Para Irene de Juan, en sus notas al programa, «Oneguin, Fausto o Manfred son personajes creados en la primera mitad del siglo XIX, caracterizados por la alta cuna, sofisticada cultura y un hastío que los devora y los convierte en verdugos de aquellas personalidades más cándidas y soñadoras que encuentran a su paso». Todos ellos, como los etiquetó otro gran escritor ruso, Iván Turguenev, «hombres superfluos». Adscrita al movimiento romántico con retazos naturalistas, desde su primera representación Tchaikovsky se encontró con los reproches sobre su adaptación como ópera de un texto inicialmente no concebido por Pushkin para la escena y que carecía de teatralidad dramática.

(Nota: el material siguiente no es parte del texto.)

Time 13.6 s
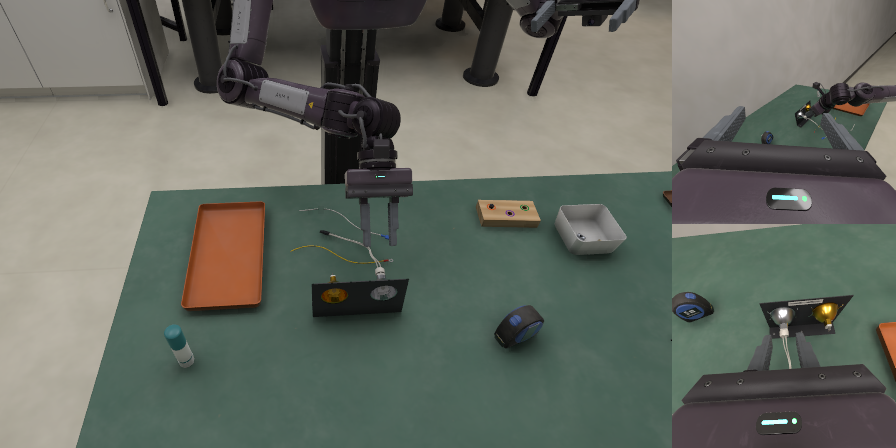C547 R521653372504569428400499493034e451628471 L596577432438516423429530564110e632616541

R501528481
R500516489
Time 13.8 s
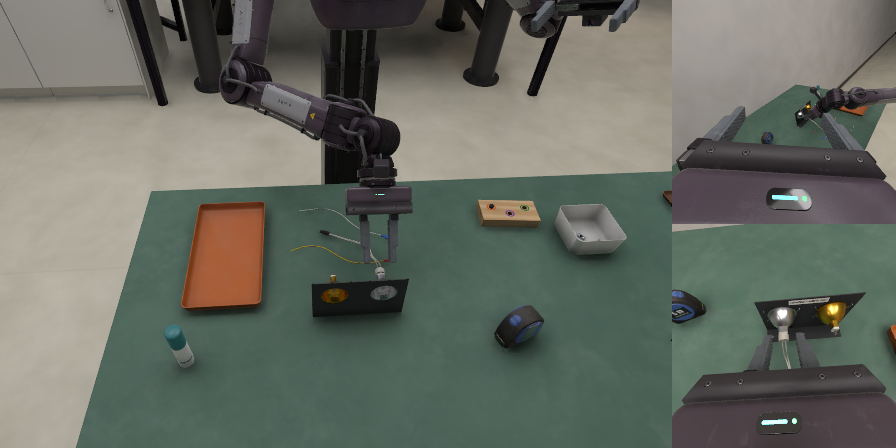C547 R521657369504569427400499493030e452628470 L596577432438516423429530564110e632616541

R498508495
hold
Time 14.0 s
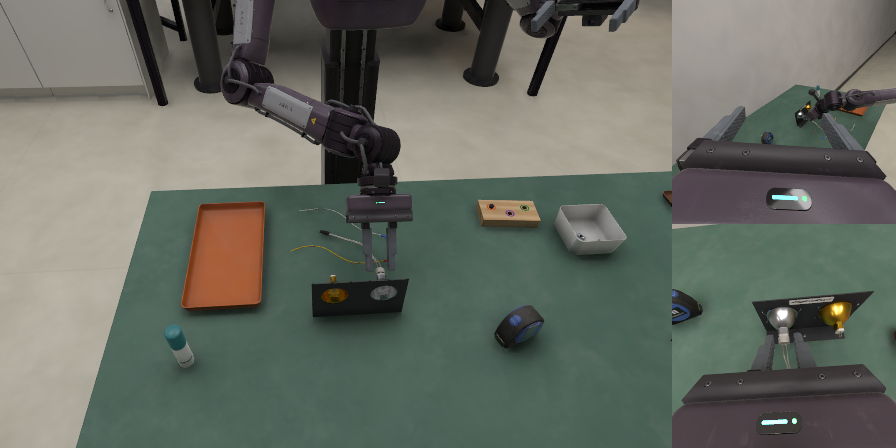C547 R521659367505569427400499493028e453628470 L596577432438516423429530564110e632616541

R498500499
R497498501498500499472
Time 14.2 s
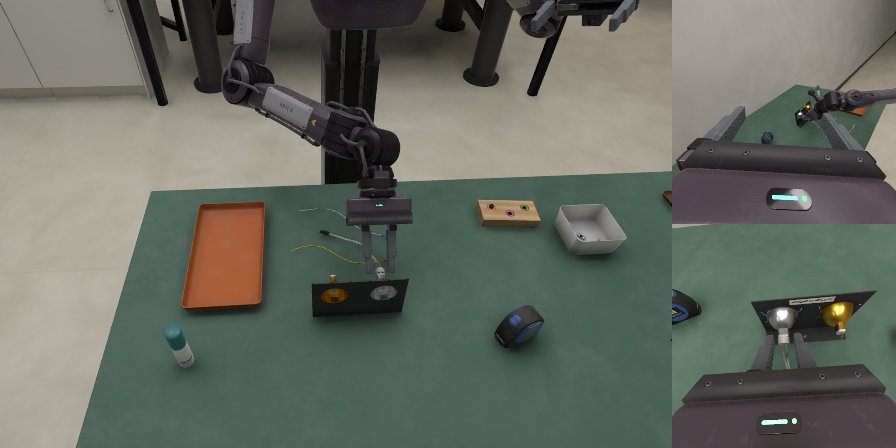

Tchaikovsky, muy seguro de sí mismo, le escribiría a su amigo, el también compositor Sergei Taneyev: «si -como afirmáis- la ópera es una acción y esta acción falta a Oneguin, estoy dispuesto a no llamarla “ópera”, sino lo que queráis, “escenas”, “representación escénica”, “poema”; en definitiva, lo que queráis». Tchaikovsky manifestó que, para su Oneguin quería «en el escenario a seres humanos y no a títeres… No quiero reyes, ni revoluciones, ni dioses, ni marchas. En una palabra, ¡no quiero nada de los atributos habituales de la grand ópera! Necesito un drama íntimo y profundo, basado en situaciones y en conflictos vividos por mí mismo o que he podido observar o que me puedan conmover».

La escena final, conectada con este último párrafo, es para el director de escena Christof Loy «una enorme catarsis, una purificación. El propio Chaikovski sentía que el deseo lo hundía, lo ensuciaba, lo culpabilizaba, y podemos interpretar esta escena como un intento de liberarse del deseo sexual. El compositor ruso puso música a lo que se mueve bajo la superficie, a los sueños y el deseo». No hay que olvidar que la composición de la ópera coincidió con el matrimonio condenado al fracaso de Tchaikovsky con Antonina Miliukova. José Luis Téllez, en su vídeo comentado, incide en que Eugenio Oneguin es una «verdadera metáfora de la situación personal del propio Tchaikovsky, como homosexual que era, en medio de una sociedad profundamente represiva, como era la sociedad zarista de la época». El carácter autobiográfico de Eugenio Oneguin también afecta al propio Pushkin que, como destaca Joan Matabosch en el programa de mano, «al relatar el duelo de Oneguin y Lenski en la nieve, describió unos pocos años antes lo que sería su propia muerte, asesinado como Lenski por un asunto de celos en un duelo calcado al de la novela». El destino o fatum de Pushkin, siempre tan presente en la obra de Tchaikovsky.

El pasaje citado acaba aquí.